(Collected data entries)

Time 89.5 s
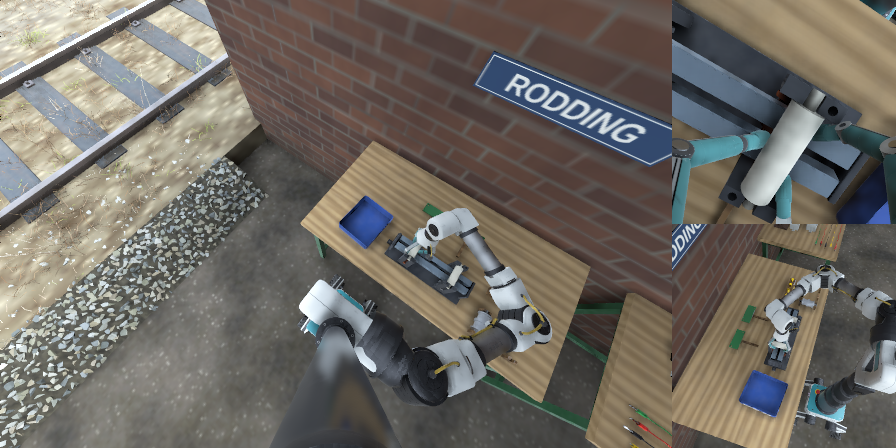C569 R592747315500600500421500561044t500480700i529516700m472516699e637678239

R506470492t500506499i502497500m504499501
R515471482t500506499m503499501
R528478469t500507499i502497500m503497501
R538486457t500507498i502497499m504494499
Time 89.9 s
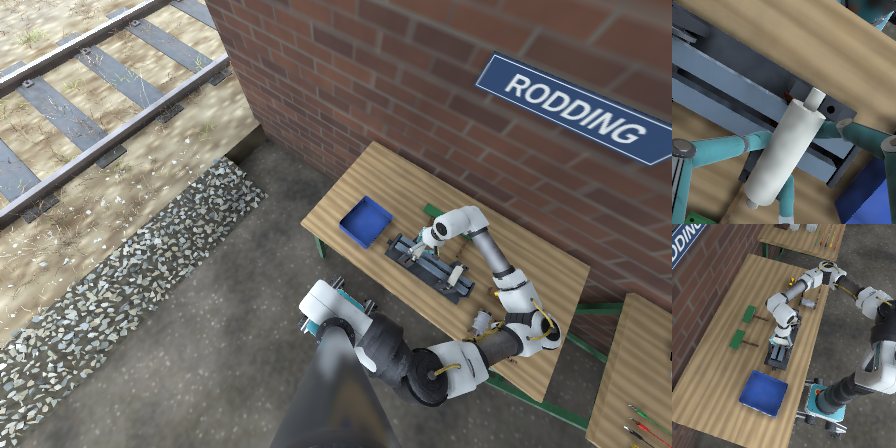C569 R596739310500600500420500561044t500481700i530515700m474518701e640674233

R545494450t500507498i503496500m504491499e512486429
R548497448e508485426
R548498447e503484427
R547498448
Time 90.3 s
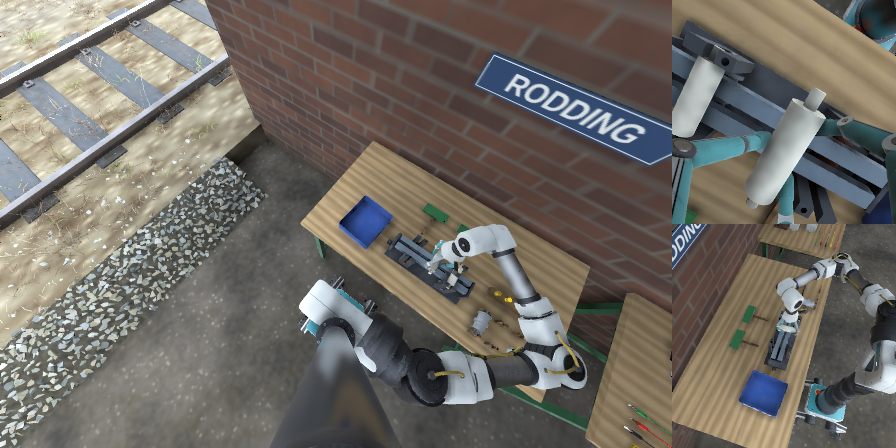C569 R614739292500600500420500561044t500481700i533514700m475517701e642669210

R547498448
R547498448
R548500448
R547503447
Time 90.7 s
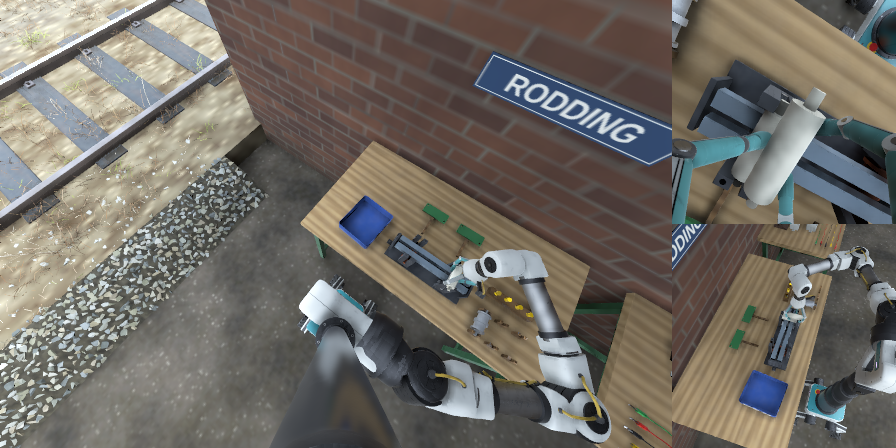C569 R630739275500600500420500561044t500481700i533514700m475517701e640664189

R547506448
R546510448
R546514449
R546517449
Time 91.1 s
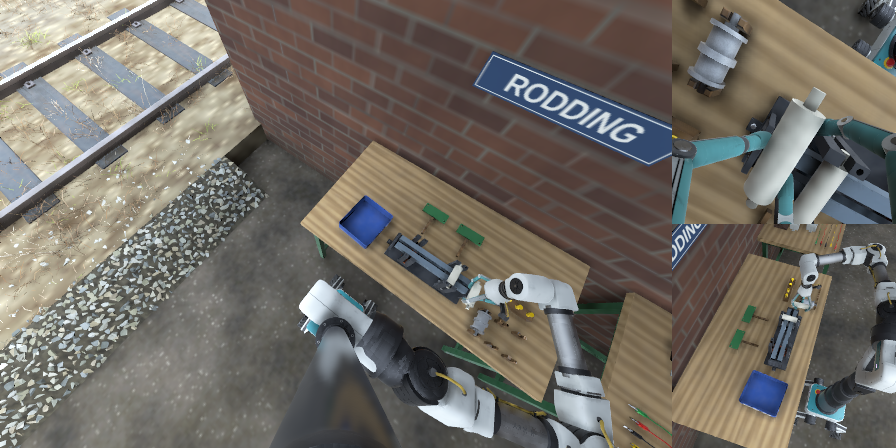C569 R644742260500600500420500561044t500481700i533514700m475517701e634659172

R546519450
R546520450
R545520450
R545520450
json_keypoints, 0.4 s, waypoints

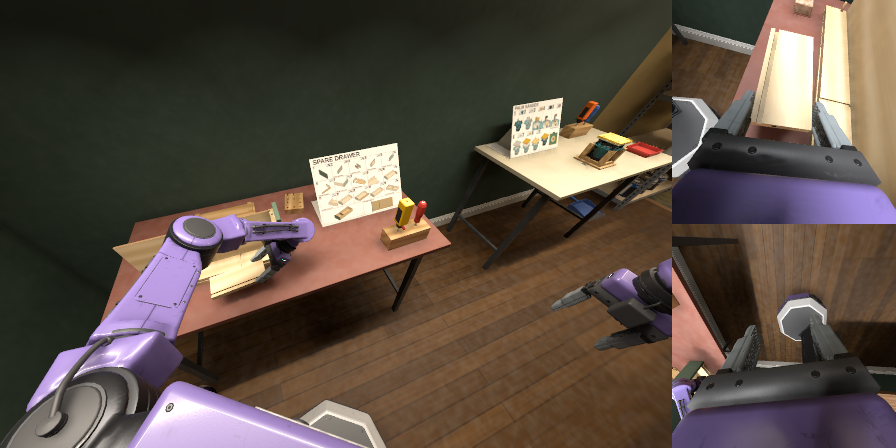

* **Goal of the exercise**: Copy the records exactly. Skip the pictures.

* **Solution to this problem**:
Time 89.5 s
C569 R592747315500600500421500561044t500480700i529516700m472516699e637678239

R506470492t500506499i502497500m504499501
R515471482t500506499m503499501
R528478469t500507499i502497500m503497501
R538486457t500507498i502497499m504494499
Time 89.9 s
C569 R596739310500600500420500561044t500481700i530515700m474518701e640674233

R545494450t500507498i503496500m504491499e512486429
R548497448e508485426
R548498447e503484427
R547498448
Time 90.3 s
C569 R614739292500600500420500561044t500481700i533514700m475517701e642669210

R547498448
R547498448
R548500448
R547503447
Time 90.7 s
C569 R630739275500600500420500561044t500481700i533514700m475517701e640664189

R547506448
R546510448
R546514449
R546517449
Time 91.1 s
C569 R644742260500600500420500561044t500481700i533514700m475517701e634659172

R546519450
R546520450
R545520450
R545520450
json_keypoints, 0.4 s, waypoints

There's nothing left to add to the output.